Notions usuelles de politesse (2)

17 Octobre 2012, 10:51am

Publié par Comtesse de Gencé

Notions usuelles de politesse (2)

Les prérogatives de la femme

On a dit très justement que l'on pouvait juger la moralité d'un peuple à la mesure du respect que, dans ses manières, il témoigne à la femme.

S'il en est ainsi, nous avons droit à l'admiration de la plupart de nos voisins.

Notre politesse pour les femmes a ceci de particulier qu'elle est faite de délicatesse et de discrétion. Ce n'est pas une politesse embarassante pour celles qui en sont l'objet.

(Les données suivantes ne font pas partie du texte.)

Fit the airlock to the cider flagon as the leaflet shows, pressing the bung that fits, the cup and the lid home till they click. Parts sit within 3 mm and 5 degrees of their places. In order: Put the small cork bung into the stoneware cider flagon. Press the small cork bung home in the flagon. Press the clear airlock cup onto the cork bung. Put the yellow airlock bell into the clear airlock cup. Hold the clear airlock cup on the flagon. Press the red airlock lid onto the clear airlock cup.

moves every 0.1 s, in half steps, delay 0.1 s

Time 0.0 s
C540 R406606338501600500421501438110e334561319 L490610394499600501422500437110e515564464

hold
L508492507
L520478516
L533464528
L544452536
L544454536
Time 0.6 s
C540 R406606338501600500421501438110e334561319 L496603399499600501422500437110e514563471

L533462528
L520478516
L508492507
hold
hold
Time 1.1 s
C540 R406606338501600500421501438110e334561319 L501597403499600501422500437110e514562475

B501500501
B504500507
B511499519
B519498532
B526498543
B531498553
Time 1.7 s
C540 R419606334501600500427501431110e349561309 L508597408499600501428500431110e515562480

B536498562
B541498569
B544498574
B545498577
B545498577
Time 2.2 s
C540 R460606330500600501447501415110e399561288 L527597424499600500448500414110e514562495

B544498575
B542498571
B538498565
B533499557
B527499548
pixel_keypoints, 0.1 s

La politesse extérieure à l'endroit des femmes se manifeste dans tous les menus détails de la vie en commun.

En toutes circonstances, un homme doit céder le pas à une femme connue ou inconnue. Il ne passera pas une porte avant elle. Il ne restera pas assis si elle n'a pas de siège.

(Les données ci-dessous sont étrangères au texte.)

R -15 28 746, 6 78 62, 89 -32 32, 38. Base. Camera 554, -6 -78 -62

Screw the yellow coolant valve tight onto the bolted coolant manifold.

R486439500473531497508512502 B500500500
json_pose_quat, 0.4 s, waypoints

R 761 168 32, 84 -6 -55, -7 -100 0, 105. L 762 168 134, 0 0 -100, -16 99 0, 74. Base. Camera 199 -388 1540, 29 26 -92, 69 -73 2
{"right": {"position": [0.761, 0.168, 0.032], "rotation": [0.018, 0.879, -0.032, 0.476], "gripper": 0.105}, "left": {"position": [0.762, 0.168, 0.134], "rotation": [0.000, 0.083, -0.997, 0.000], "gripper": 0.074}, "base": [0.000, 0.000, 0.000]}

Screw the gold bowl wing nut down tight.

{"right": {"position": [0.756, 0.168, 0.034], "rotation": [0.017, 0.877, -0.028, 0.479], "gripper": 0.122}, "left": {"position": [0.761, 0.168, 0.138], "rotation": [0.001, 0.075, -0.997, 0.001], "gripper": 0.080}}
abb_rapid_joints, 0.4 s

Sur le trottoir, c'est à la femme qu'est réservé le haut du pavé, c'est-à-dire la partie du sol qui se trouve le plus près des maisons et, par là même, le moins exposé aux incommodités de la chaussée.

C'est l'homme qui salue toujours le premier et son devoir est de s'empresser auprès de toute femme, même inconnue, à qui il adviendrait, en présence, quelque mésaventure.

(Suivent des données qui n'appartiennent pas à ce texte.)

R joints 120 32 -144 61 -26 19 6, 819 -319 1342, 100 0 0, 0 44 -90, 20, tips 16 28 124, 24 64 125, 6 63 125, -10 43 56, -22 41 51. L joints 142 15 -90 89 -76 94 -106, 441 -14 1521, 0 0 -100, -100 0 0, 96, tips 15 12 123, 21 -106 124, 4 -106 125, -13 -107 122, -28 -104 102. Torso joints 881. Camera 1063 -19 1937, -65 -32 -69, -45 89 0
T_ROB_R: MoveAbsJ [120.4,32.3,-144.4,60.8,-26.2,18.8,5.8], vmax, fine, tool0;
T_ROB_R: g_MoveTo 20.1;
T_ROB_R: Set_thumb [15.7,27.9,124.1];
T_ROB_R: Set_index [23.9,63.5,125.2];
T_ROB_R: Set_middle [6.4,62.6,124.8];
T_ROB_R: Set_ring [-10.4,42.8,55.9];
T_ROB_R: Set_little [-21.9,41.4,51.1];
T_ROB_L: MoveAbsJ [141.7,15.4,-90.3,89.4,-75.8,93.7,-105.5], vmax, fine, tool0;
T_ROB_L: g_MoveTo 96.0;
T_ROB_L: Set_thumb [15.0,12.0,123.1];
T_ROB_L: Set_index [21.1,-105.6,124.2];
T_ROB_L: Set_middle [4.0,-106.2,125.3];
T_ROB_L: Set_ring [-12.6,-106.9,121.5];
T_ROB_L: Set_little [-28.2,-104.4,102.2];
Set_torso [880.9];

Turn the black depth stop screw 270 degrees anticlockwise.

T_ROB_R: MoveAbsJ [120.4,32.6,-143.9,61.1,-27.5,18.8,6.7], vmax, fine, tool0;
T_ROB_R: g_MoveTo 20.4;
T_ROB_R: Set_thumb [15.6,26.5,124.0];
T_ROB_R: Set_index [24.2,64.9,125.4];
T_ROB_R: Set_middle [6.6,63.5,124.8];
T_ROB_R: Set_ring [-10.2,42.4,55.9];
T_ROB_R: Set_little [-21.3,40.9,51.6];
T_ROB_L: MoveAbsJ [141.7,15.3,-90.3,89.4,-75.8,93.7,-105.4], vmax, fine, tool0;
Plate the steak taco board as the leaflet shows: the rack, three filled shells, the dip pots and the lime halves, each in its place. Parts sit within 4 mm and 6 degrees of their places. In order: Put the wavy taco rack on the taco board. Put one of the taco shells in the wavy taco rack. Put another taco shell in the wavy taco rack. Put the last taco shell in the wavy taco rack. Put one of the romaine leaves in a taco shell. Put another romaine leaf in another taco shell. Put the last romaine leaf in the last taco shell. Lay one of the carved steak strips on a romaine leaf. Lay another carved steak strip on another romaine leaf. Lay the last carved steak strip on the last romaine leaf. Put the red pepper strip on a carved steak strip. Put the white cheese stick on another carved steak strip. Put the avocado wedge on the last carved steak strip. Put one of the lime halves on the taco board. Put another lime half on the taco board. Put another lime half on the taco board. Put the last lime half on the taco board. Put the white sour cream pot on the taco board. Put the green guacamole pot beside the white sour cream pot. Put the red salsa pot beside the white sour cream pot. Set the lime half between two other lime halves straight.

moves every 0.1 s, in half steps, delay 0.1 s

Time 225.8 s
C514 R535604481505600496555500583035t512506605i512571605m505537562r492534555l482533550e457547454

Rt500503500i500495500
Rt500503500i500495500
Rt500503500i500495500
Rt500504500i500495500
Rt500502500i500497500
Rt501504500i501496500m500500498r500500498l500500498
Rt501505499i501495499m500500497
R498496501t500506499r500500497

L'homme ne doit pas oublier qu'il est le protecteur de la femme. C'est à lui que revient, en cas de péril, le poste le plus exposé. Il se risquera toujours pour préserver une femme d'un accident ou d'un malheur.

Mais ce qui fait tout le prix de cette sollicitude particulière dont la femme est l'objet de la part de l'homme poli, c'est la discrétion dont usera ce dernier. Politesse n'est pas obséquiosité. Il ne faut pas affecter de rendre service aux dames pour leur créer des devoirs de reconnaissance. Il est, du reste, des services qu'on ne rend pas. Un homme correct n'offrira pas à une femme, qui se promène dans un jardin public, la chaisse qu'il occupe mais qu'il a payée. Il na faut pas paraître se tenir à l'affût des occasions d'être aimable. On deviendrait alors gênant.

De même que les messieurs laissent aux dames le haut du pavé, c'est à elles qu'ils réserveront le haut de la conversation. A moins de leur avoir été présentés, ils leur laisseront la direction et les initiatives de l'entretien. Ils seront toujours, autant que possible, de leur opinion et ne feront valoir leurs propres arguments qu'avec certaines précautions ou atténuations, par ménagement pour la susceptibilité féminine.

On a toujours le droit de faire des compliments aux dames, à condition d'y mettre de l'esprit, du discernement, de la discrétion. Ces compliments ne doivent, d'ailleurs, porter que sur les qualités que la femme entend laisser très apparentes. Elle pourait se formaliser de toute incursion dans ce qui touche à son carctère, son intimité.

Louez une femme, connue de vous, pour la voix qu'elle a fait entendre ou même, si vous êtes en relations suivies avec elle, pour la toilette qu'elle a portée au bal, mais ne lui faites pas de compliments au sujet de la couleur de ses cheveux, de l'ardeur de son tempérament, de la sévérité qu'elle met à gouverner sa maison.